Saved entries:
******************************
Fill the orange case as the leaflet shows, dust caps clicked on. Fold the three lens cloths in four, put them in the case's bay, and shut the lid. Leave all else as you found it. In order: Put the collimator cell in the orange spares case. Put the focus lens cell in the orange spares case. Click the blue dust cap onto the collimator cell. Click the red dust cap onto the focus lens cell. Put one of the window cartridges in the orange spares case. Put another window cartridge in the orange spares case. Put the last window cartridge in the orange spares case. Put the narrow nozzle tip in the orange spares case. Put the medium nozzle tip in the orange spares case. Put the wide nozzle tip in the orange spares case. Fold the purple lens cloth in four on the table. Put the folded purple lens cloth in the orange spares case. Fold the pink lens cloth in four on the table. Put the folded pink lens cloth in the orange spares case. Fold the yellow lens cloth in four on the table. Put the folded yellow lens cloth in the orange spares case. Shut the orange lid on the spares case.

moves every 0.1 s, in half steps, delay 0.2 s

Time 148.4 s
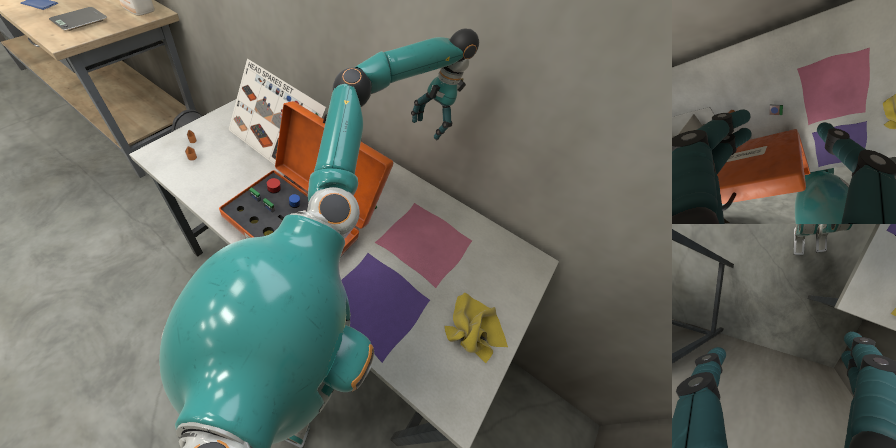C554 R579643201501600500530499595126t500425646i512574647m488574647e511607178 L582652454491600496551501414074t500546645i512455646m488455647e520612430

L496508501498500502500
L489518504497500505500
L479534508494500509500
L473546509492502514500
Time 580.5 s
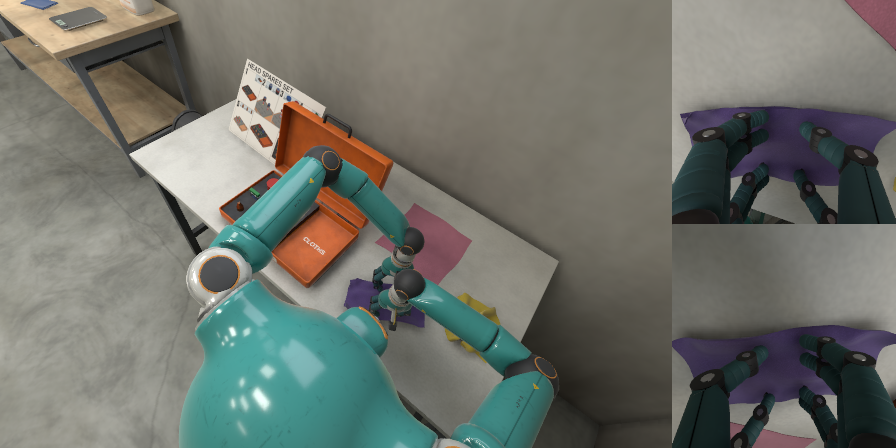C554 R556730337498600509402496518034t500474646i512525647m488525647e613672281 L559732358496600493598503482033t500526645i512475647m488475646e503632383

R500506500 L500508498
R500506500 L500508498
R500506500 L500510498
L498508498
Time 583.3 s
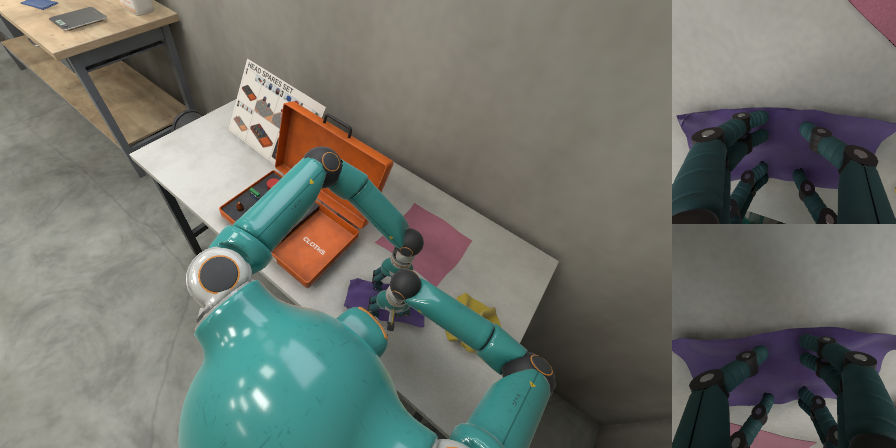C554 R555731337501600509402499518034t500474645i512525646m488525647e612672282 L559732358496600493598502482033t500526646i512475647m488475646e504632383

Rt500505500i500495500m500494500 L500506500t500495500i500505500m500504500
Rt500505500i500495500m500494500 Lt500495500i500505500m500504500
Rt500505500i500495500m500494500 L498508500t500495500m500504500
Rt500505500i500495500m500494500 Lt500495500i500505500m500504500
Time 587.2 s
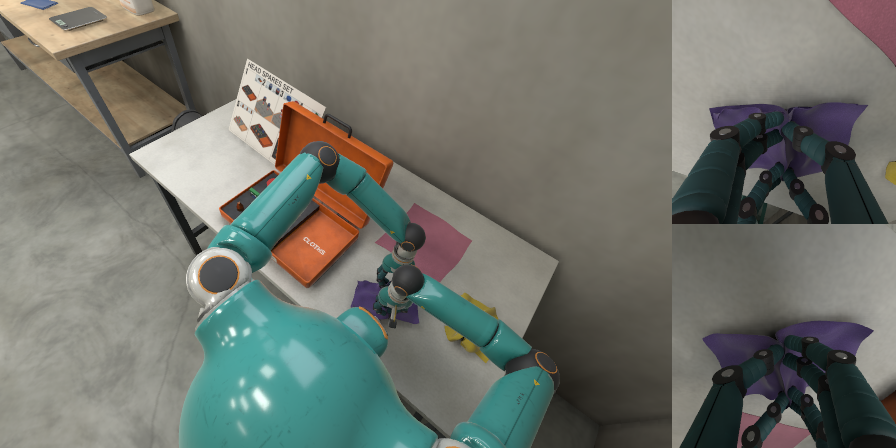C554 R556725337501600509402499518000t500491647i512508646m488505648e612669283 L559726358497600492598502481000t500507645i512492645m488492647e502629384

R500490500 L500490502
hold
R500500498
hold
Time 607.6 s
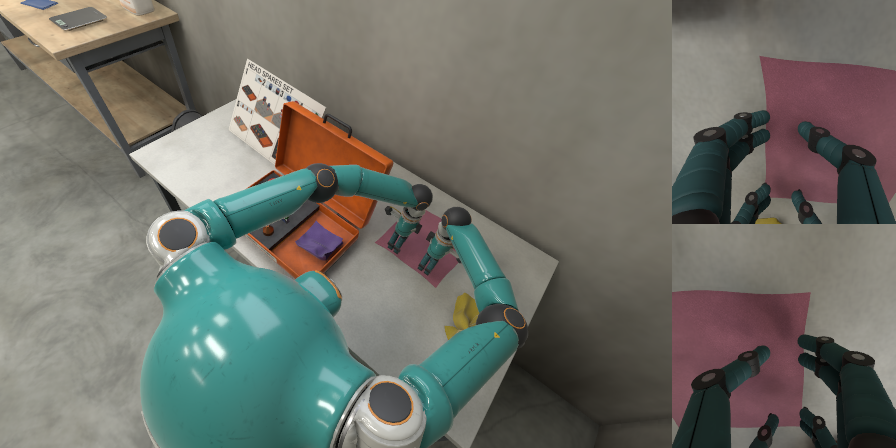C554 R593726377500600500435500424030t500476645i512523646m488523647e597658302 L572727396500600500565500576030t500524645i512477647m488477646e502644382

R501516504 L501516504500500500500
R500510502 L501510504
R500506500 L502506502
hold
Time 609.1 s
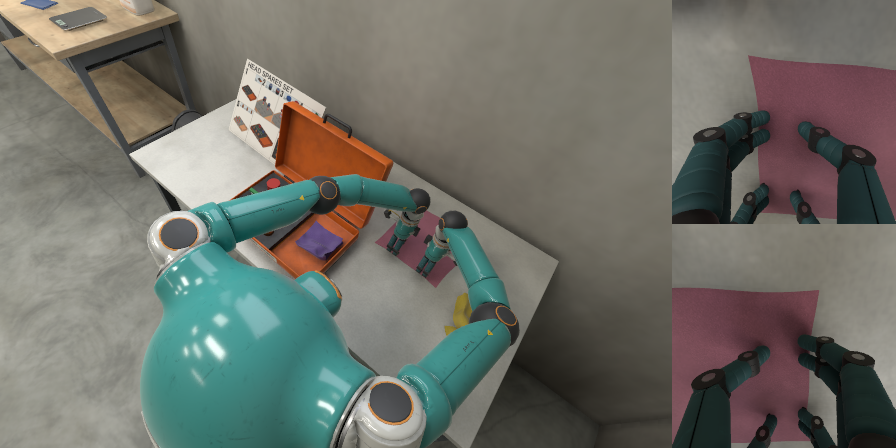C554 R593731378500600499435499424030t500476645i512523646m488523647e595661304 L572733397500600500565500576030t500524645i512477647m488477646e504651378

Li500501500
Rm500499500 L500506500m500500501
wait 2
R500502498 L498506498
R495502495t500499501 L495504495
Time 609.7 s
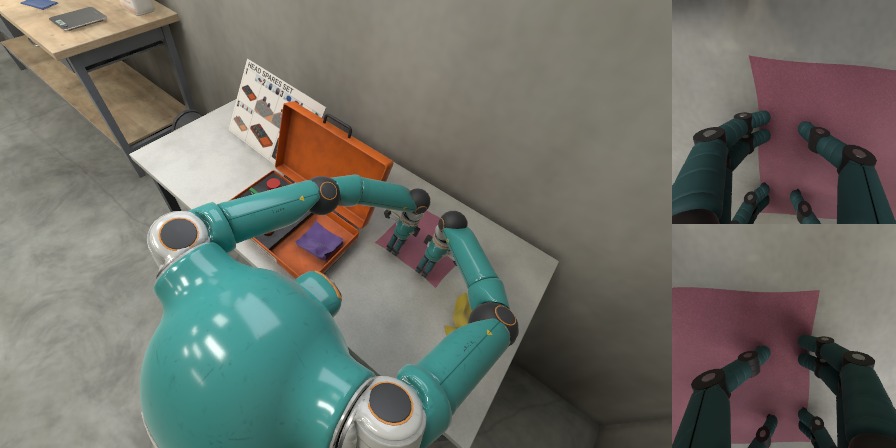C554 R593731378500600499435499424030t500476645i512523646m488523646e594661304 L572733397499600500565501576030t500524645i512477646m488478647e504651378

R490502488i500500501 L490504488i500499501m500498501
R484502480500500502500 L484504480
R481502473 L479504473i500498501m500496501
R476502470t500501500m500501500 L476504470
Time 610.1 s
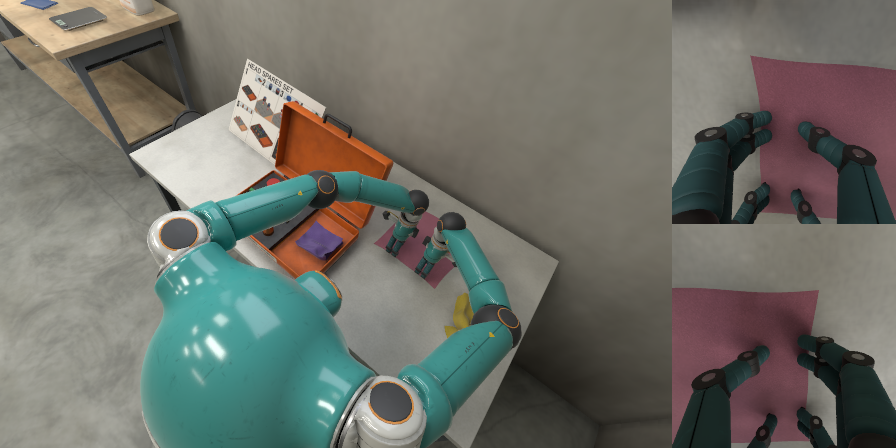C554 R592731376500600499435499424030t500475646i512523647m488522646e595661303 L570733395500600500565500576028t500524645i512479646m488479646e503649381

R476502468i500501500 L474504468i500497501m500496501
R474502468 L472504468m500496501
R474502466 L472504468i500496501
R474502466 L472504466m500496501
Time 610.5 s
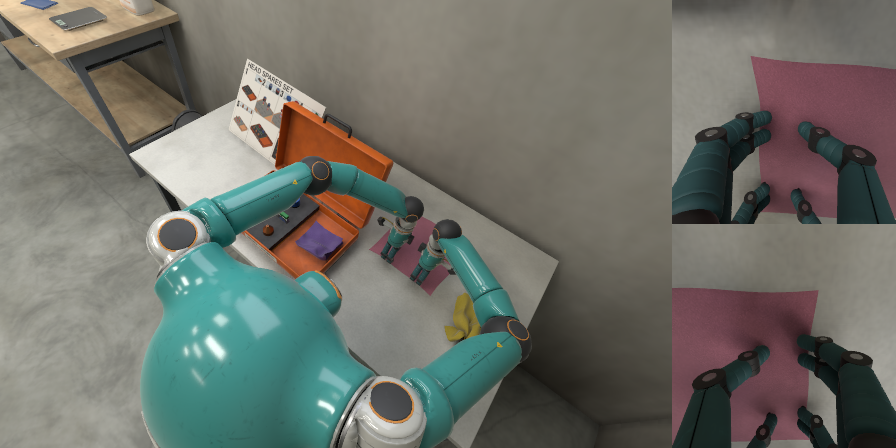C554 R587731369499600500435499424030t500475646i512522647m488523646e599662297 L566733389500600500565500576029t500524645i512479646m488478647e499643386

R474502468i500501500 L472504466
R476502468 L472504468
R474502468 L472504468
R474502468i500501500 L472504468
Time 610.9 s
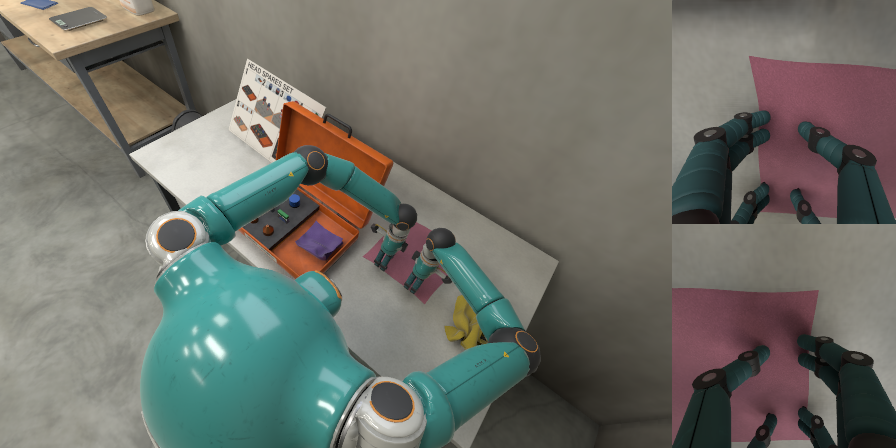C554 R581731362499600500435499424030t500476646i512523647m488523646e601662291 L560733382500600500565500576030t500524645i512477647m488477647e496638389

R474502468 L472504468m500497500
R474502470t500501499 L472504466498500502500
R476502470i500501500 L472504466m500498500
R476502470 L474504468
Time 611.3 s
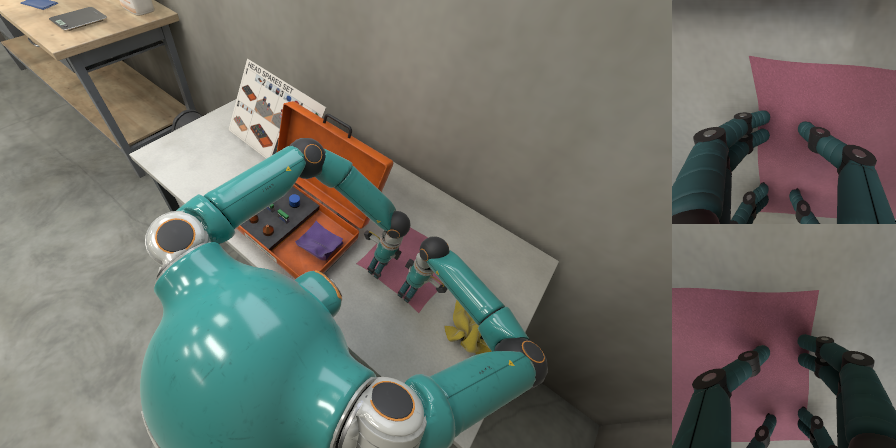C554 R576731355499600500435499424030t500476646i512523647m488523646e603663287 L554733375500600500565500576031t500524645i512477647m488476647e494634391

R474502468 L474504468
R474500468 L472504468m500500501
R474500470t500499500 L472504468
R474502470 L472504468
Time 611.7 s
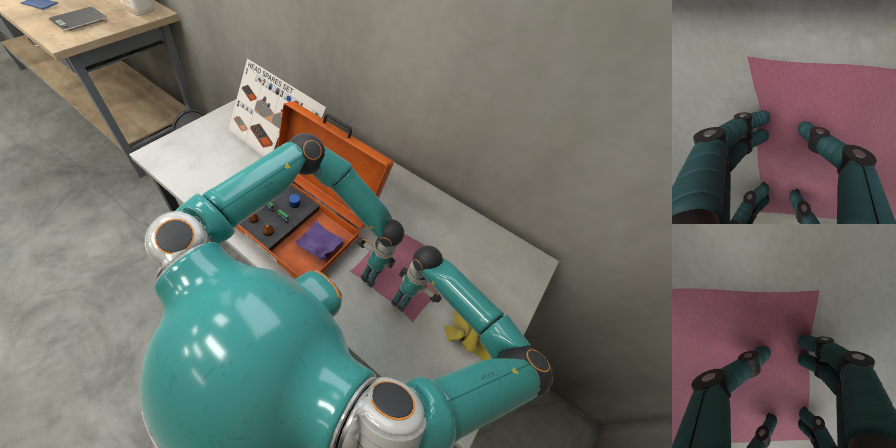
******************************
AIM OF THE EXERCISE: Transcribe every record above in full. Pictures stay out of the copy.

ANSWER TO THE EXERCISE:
Fill the orange case as the leaflet shows, dust caps clicked on. Fold the three lens cloths in four, put them in the case's bay, and shut the lid. Leave all else as you found it. In order: Put the collimator cell in the orange spares case. Put the focus lens cell in the orange spares case. Click the blue dust cap onto the collimator cell. Click the red dust cap onto the focus lens cell. Put one of the window cartridges in the orange spares case. Put another window cartridge in the orange spares case. Put the last window cartridge in the orange spares case. Put the narrow nozzle tip in the orange spares case. Put the medium nozzle tip in the orange spares case. Put the wide nozzle tip in the orange spares case. Fold the purple lens cloth in four on the table. Put the folded purple lens cloth in the orange spares case. Fold the pink lens cloth in four on the table. Put the folded pink lens cloth in the orange spares case. Fold the yellow lens cloth in four on the table. Put the folded yellow lens cloth in the orange spares case. Shut the orange lid on the spares case.

moves every 0.1 s, in half steps, delay 0.2 s

Time 148.4 s
C554 R579643201501600500530499595126t500425646i512574647m488574647e511607178 L582652454491600496551501414074t500546645i512455646m488455647e520612430

L496508501498500502500
L489518504497500505500
L479534508494500509500
L473546509492502514500
Time 580.5 s
C554 R556730337498600509402496518034t500474646i512525647m488525647e613672281 L559732358496600493598503482033t500526645i512475647m488475646e503632383

R500506500 L500508498
R500506500 L500508498
R500506500 L500510498
L498508498
Time 583.3 s
C554 R555731337501600509402499518034t500474645i512525646m488525647e612672282 L559732358496600493598502482033t500526646i512475647m488475646e504632383

Rt500505500i500495500m500494500 L500506500t500495500i500505500m500504500
Rt500505500i500495500m500494500 Lt500495500i500505500m500504500
Rt500505500i500495500m500494500 L498508500t500495500m500504500
Rt500505500i500495500m500494500 Lt500495500i500505500m500504500
Time 587.2 s
C554 R556725337501600509402499518000t500491647i512508646m488505648e612669283 L559726358497600492598502481000t500507645i512492645m488492647e502629384

R500490500 L500490502
hold
R500500498
hold
Time 607.6 s
C554 R593726377500600500435500424030t500476645i512523646m488523647e597658302 L572727396500600500565500576030t500524645i512477647m488477646e502644382

R501516504 L501516504500500500500
R500510502 L501510504
R500506500 L502506502
hold
Time 609.1 s
C554 R593731378500600499435499424030t500476645i512523646m488523647e595661304 L572733397500600500565500576030t500524645i512477647m488477646e504651378

Li500501500
Rm500499500 L500506500m500500501
wait 2
R500502498 L498506498
R495502495t500499501 L495504495
Time 609.7 s
C554 R593731378500600499435499424030t500476645i512523646m488523646e594661304 L572733397499600500565501576030t500524645i512477646m488478647e504651378

R490502488i500500501 L490504488i500499501m500498501
R484502480500500502500 L484504480
R481502473 L479504473i500498501m500496501
R476502470t500501500m500501500 L476504470
Time 610.1 s
C554 R592731376500600499435499424030t500475646i512523647m488522646e595661303 L570733395500600500565500576028t500524645i512479646m488479646e503649381

R476502468i500501500 L474504468i500497501m500496501
R474502468 L472504468m500496501
R474502466 L472504468i500496501
R474502466 L472504466m500496501
Time 610.5 s
C554 R587731369499600500435499424030t500475646i512522647m488523646e599662297 L566733389500600500565500576029t500524645i512479646m488478647e499643386

R474502468i500501500 L472504466
R476502468 L472504468
R474502468 L472504468
R474502468i500501500 L472504468
Time 610.9 s
C554 R581731362499600500435499424030t500476646i512523647m488523646e601662291 L560733382500600500565500576030t500524645i512477647m488477647e496638389

R474502468 L472504468m500497500
R474502470t500501499 L472504466498500502500
R476502470i500501500 L472504466m500498500
R476502470 L474504468
Time 611.3 s
C554 R576731355499600500435499424030t500476646i512523647m488523646e603663287 L554733375500600500565500576031t500524645i512477647m488476647e494634391

R474502468 L474504468
R474500468 L472504468m500500501
R474500470t500499500 L472504468
R474502470 L472504468
Time 611.7 s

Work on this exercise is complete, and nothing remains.